HONORING WOMEN IN LEADERSHIP – Congresswoman Kay Granger and U.S. Navy Commander Michel Falzone are pictured with Wise County’s D.A. and Suzanne Sharpe and their guests, Pastors George and Terri Pearsons, Pastor Gene and Teri Lynn Bailey and Pastor Bobby Armstrong and Cheryl. Submitted photo

Commander Michel Falzone, first female captain of the USS Fort Worth, was honored April 10 at the USS Fort Worth Support Committee’s Women in Leadership event.

Being from a military family, born in North Carolina, Commander Falzone graduated from Vanderbilt University in 1998 with a Bachelor of Science in biology. She was commissioned in the United States Navy in 1999 and became a qualified nuclear engineer. Besides several commendations of merit for service, she was identified as the Navy’s 2002 Nuclear Engineer of the Year.

Mayor Betsy Price and Congresswoman Kay Granger attended the event, along with a crowd of 100 who were present to acknowledge this milestone in naval leadership.

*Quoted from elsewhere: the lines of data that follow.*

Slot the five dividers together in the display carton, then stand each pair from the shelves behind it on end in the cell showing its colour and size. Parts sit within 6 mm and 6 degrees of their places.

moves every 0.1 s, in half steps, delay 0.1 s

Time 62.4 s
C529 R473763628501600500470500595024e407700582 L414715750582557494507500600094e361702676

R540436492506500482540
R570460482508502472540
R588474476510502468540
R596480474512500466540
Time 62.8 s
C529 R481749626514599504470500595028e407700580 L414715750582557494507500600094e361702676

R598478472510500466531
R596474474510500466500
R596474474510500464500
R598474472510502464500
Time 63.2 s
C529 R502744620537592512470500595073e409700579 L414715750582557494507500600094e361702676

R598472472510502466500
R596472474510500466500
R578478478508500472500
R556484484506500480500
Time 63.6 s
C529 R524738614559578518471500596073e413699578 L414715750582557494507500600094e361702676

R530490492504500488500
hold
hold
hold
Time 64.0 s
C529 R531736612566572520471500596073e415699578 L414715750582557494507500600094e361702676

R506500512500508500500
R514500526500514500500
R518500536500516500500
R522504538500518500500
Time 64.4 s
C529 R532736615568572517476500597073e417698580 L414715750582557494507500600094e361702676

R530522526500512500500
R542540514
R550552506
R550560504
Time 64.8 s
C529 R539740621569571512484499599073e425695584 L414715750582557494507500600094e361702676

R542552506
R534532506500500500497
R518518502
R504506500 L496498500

USS Fort Worth Support Committee Executive Director Kristen Harford organized and promoted the occasion.

Dr. Nancy Jones, principal officer of the North Texas Community Foundation, moderated the panel of three women leaders – Falzone, Granger and Price. Each woman explained how they entered public service and their experience as a woman, competing in a world of aggressive leaders.

It was reported that all the ships in the U.S. Navy named after a city have citizen public support committees. However, the USS Fort Worth Support Committee has become known as the most active and effective of these naval ship committees.

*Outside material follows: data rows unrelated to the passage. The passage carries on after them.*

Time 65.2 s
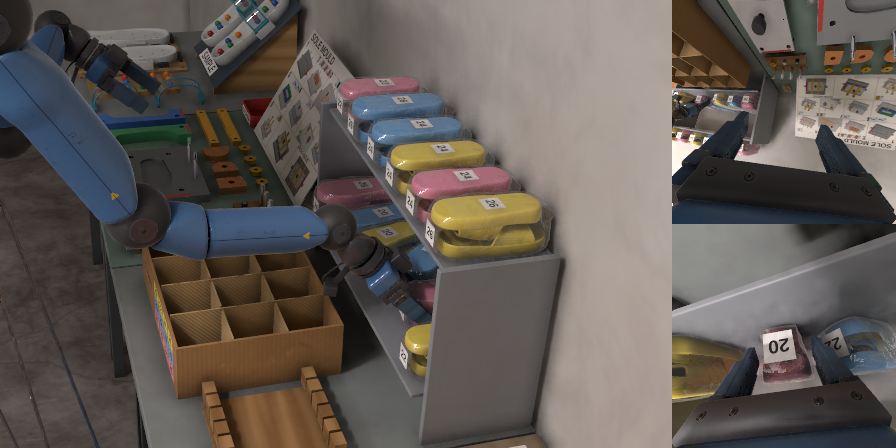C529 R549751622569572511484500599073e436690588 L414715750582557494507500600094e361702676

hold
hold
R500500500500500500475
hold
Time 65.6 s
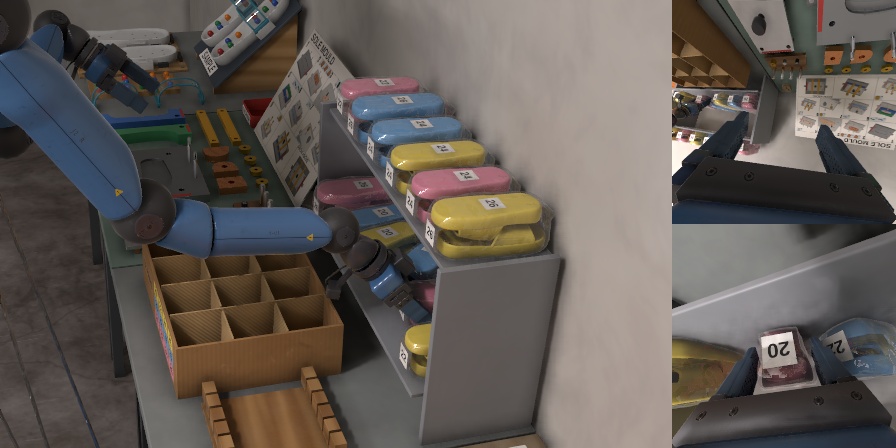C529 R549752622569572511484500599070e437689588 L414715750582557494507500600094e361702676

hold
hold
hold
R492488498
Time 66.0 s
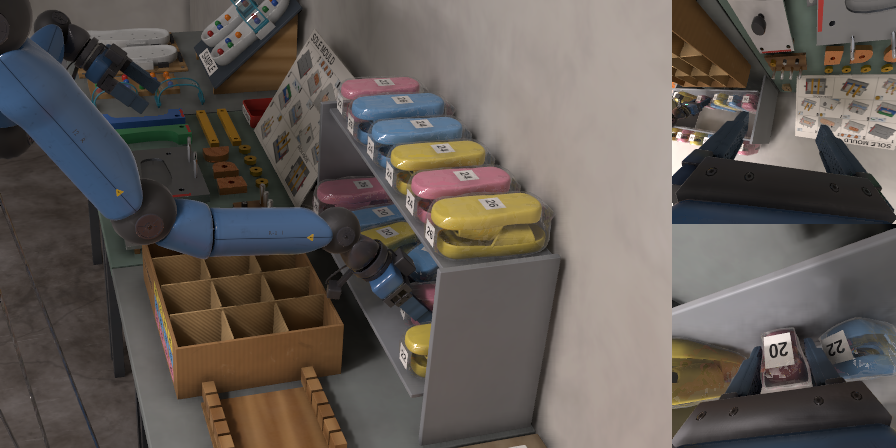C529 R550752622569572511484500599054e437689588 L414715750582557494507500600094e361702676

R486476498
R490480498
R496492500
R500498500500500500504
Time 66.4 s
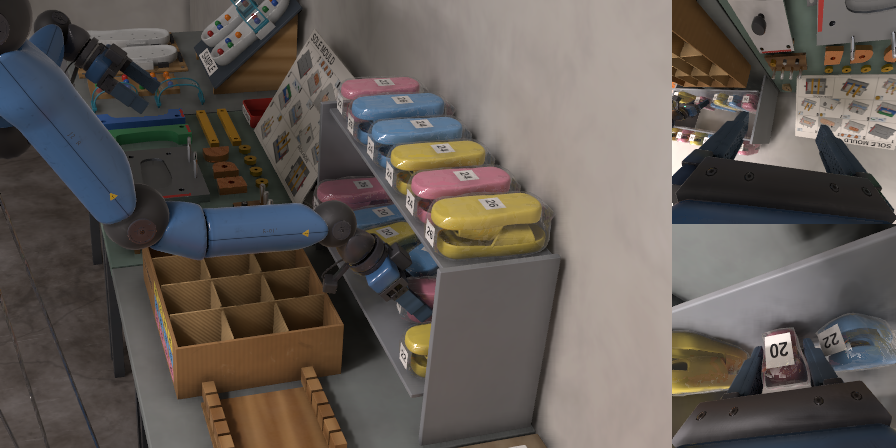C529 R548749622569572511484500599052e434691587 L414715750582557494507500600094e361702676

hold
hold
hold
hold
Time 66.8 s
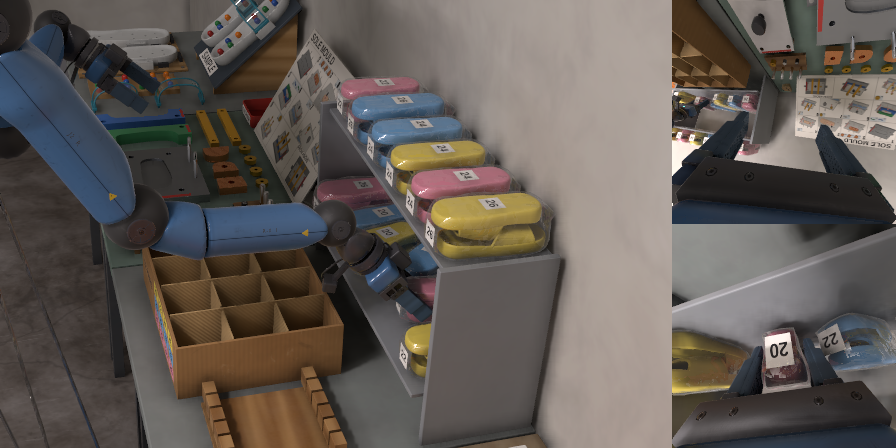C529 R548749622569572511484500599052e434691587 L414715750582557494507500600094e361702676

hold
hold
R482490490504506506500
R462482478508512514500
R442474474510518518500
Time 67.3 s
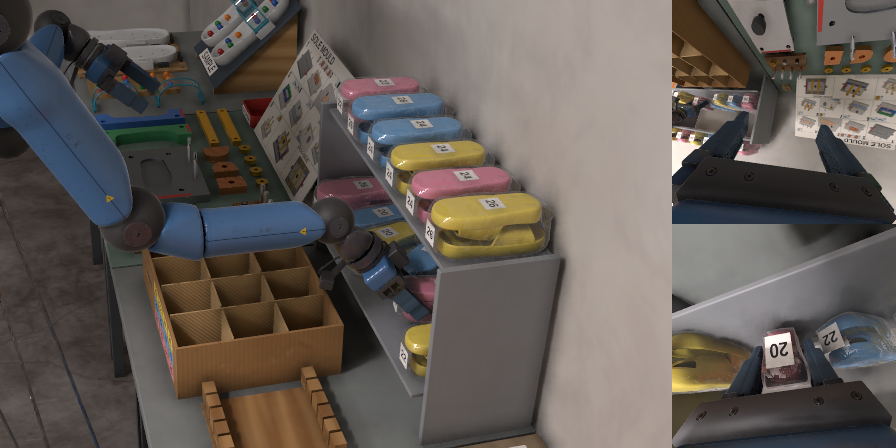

Today’s U.S. Navy has about 325,000 personnel, one sixth of which are female. The first female Navy combat ship captain was CDR Maureen Farren in 1998.

Granger’s leadership role as chairman of the Defense Appropriations Subcommittee of the U.S. Congress enabled her to accomplish honoring Fort Worth, the 16th largest city in the United States, by naming a newly modern combat Navy ship after our city.

Fort Worth’s own Gordon R. England, a TCU graduate with a master’s degree in engineering, served as the 25th U.S. deputy secretary of defense under Presidents Bush and Obama. He played a key role in the development of the USS Fort Worth, working with Granger and was present with us at the ship’s 2010 christening in Marinette, Wis., and her commissioning in Galveston.

The USS Fort Worth is a freedom-class littoral combat ship of the United States Navy, built by Lockheed-Martin. Currently, the USS Fort Worth is the fastest combat Navy ship, capable of a 40-knot speed (46 mph). She’s already had extensive assignments in the Asia-Pacific region and is slated for missions around the Korean peninsula. Her home depot is San Diego.